Sorts, samples and splits FASTA/FASTQ sequence files

usage: SplitSeq [--version] [-h]  ...
--version

show program’s version number and exit

-h, --help

show this help message and exit

output files:
part<part>
reads partitioned by count, where <part> is the partition number.
<field>-<value>
reads partitioned by annotation <field> and <value>.
under-<number>
reads partitioned by numeric threshold where the annotation value is strictly less than the threshold <number>.
atleast-<number>
reads partitioned by numeric threshold where the annotation value is greater than or equal to the threshold <number>.
sorted
reads sorted by annotation value.
sorted-part<part>
reads sorted by annotation value and partitioned by count, where <part> is the partition number.
sample<i>-n<count>
randomly sampled reads where <i> is a number specifying the sampling instance and <count> is the number of sampled reads.
selected
reads passing selection criteria.
output annotation fields:
None

SplitSeq count

Splits sequences files by number of records.

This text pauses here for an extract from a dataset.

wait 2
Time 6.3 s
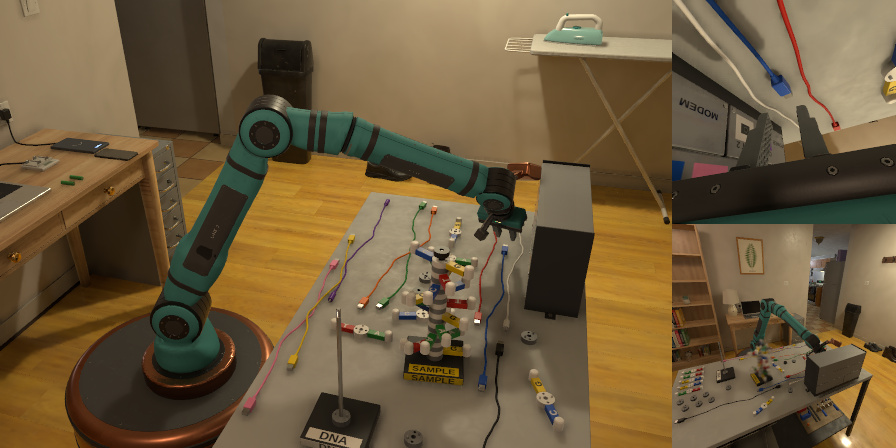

usage: SplitSeq count [--version] [-h] -s SEQ_FILES [SEQ_FILES ...] [--fasta]
                          [--outdir OUT_DIR] [--outname OUT_NAME] -n MAX_COUNT
--version

show program’s version number and exit

-h, --help

show this help message and exit

-s <seq_files>

A list of FASTA/FASTQ files containing sequences to process.

--fasta

Specify to force output as FASTA rather than FASTQ.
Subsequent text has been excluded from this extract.